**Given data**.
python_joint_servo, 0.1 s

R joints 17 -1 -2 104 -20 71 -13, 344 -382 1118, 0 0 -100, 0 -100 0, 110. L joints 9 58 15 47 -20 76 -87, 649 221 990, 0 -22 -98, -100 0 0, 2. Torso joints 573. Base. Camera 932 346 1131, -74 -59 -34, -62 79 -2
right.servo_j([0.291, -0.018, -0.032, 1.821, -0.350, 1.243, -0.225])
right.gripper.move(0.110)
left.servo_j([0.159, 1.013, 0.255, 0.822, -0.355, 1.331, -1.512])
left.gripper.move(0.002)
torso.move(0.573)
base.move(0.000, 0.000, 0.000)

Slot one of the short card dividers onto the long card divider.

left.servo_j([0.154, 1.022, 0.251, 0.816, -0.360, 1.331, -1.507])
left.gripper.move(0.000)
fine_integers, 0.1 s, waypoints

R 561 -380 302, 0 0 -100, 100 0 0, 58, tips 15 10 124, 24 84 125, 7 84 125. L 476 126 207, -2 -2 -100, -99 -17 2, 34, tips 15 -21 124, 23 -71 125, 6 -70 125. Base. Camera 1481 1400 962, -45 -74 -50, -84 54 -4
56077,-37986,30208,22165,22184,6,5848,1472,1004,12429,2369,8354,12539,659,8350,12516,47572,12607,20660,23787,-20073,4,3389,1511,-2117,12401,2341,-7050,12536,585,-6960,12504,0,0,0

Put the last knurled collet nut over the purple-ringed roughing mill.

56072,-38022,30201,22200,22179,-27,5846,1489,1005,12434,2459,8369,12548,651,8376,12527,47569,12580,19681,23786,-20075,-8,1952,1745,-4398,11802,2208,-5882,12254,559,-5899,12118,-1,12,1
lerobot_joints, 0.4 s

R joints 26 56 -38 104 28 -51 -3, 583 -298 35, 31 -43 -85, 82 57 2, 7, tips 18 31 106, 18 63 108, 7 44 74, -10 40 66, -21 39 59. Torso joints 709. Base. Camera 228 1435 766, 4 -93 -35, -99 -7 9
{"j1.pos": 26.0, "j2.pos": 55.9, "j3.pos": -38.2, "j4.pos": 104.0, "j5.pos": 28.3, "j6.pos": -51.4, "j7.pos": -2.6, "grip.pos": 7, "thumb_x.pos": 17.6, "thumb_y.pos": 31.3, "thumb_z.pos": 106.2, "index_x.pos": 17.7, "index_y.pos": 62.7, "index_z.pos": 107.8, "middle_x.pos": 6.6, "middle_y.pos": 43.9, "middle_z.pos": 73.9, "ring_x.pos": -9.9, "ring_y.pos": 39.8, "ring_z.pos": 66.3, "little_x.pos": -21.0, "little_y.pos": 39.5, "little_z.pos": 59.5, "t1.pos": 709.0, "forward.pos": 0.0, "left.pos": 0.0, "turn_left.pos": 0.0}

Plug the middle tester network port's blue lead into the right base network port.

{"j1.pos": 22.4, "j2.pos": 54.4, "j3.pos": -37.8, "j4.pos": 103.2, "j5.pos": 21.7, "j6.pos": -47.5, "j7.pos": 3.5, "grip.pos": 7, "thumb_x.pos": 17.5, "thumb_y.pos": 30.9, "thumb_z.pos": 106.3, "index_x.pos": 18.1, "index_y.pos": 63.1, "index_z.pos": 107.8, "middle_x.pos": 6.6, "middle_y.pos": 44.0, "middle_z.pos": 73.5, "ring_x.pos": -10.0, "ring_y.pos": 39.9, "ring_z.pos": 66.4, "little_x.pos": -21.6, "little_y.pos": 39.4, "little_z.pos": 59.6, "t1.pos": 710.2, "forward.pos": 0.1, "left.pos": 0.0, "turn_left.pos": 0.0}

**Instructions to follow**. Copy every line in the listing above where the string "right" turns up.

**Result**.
right.servo_j([0.291, -0.018, -0.032, 1.821, -0.350, 1.243, -0.225])
right.gripper.move(0.110)
Plug the middle tester network port's blue lead into the right base network port.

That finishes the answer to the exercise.